In January 2015, MBK Entertainment announced its plans to debut a new girl group, originally with a strategy to have possible candidates compete on a reality survival program. Once the idea was scrapped, however, the company decided to select its members internally and the final line-up was revealed with seven members: Seung-hee, Cathy, Eunice, Jenny, Eun-jin, Chae-yeon and Ye-bin herself.

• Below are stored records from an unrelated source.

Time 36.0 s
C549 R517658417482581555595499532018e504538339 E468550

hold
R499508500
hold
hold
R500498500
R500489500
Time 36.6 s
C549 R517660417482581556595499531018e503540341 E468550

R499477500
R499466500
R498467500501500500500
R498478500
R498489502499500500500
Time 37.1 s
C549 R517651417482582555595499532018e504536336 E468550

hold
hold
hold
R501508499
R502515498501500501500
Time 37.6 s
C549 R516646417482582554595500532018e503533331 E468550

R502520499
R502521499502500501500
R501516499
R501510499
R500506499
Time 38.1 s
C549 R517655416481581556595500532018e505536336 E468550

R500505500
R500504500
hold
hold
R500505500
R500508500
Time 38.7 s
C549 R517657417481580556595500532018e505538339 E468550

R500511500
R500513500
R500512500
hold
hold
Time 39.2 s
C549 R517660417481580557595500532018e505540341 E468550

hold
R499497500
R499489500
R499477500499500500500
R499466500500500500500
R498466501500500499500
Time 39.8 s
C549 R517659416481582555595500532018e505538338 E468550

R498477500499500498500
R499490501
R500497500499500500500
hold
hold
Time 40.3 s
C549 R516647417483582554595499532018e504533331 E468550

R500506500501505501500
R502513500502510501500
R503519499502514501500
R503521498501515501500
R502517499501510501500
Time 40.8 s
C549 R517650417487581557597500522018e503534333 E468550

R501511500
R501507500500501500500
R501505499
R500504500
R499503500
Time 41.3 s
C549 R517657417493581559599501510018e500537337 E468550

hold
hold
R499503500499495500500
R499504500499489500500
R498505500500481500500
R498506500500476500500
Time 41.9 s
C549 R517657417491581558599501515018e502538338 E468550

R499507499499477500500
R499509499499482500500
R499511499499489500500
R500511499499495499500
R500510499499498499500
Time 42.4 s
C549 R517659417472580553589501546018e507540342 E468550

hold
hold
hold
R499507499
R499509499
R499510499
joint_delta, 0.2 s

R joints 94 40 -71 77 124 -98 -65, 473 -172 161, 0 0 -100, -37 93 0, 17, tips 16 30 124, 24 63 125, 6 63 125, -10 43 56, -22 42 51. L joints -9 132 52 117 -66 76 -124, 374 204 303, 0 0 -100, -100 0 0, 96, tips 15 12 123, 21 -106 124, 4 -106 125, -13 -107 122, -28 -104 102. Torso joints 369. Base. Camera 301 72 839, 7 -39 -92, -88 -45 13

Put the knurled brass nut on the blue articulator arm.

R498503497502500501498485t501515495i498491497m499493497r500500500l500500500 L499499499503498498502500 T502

DIA released their debut album, Do It Amazing on September 14, 2015, with the lead single "Somehow" (왠지; Waenji). Their first official public appearance was on the same day where the group performed a showcase at the Ilchi Art Hall in Seoul. They made their official debut stage on Mnet's M! Countdown on September 17, 2015.

===2016: Lyric writing===
Throughout her career, besides contributing her vocal to DIA's songs, Yebin has explored into lyrics writing. She penned the lyrics for the song "Waiting For You" (2016), while co-writing the songs: "Will You Go Out With Me?", "Boyfriend", "April", "Mannequin", "You Are My Flower", "Light", "Listen To This Song", "Not Only You But Spring" and "Independence Movement Day".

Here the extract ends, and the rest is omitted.